Annex A: Description of processing

• Data subjects: the clinic's patients and prospective patients.
• Personal data: name, contact details, free-text messages, scheduling data.
• Special-category data: health data within treatment plans (diagnoses, per-tooth findings), uploaded medical documents (such as x-rays), and any identity or insurance documents patients upload.
• Nature and purpose: storage, translation (including AI-assisted), display, and transmission of patient communications, treatment-plan management, scheduling, and email delivery, to operate the Tenant Site and dashboard.
• Duration: the term of the Service, plus the retention periods in the Privacy Policy.

Annex B: Authorized subprocessors

• Neon (database, EU Frankfurt): all stored Patient Data. Data at rest in the EU; vendor DPA with Standard Contractual Clauses for residual US access.
• Vercel (hosting, CDN, file storage, EU Frankfurt primary): page traffic, uploaded patient documents. EU-US Data Privacy Framework; vendor DPA.
• Anthropic (AI-assisted translation, plan text extraction, AI chat assistance): message and treatment-plan text submitted for translation or extraction. Standard Contractual Clauses; API inputs are not used for model training.
• Resend (transactional email): recipient name and email, message subject and body. EU-US Data Privacy Framework; vendor DPA.
• Meta Platforms Ireland (WhatsApp Business Platform) (where the Controller enables the WhatsApp line): phone number, message content, and media, transiently retained by Meta for delivery. EU-US Data Privacy Framework; WhatsApp Business Data Processing Terms. Meta processes message metadata as an independent controller for its own purposes.
• Upstash (rate limiting and cache): IP-keyed request counters only, no message content. EU-US Data Privacy Framework with SCC fallback.
• Sentry (error monitoring): error reports with personal data scrubbed before transmission.

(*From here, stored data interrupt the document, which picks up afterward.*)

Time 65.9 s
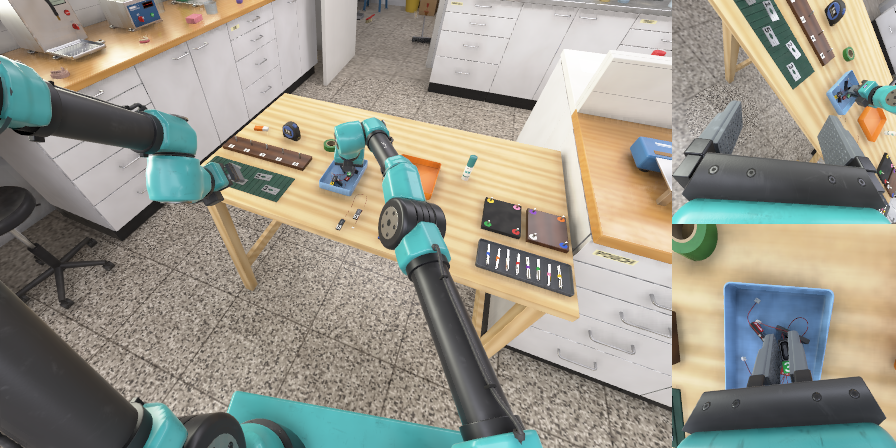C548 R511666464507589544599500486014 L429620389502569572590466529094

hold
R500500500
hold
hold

EU-US Data Privacy Framework with SCC fallback.

Payment processing (Stripe) concerns the Controller's billing data only; no Patient Data reaches Stripe, so it is not a subprocessor under this Agreement (see the Privacy Policy).

Annex C: Security measures

Encryption in transit; hashed passwords (Argon2id); tenant data isolation enforced with database row-level security; role-based access controls; rate limiting on sensitive endpoints; personal-data scrubbing in error logs; restricted administrative access with second-factor authentication; backups with point-in-time recovery.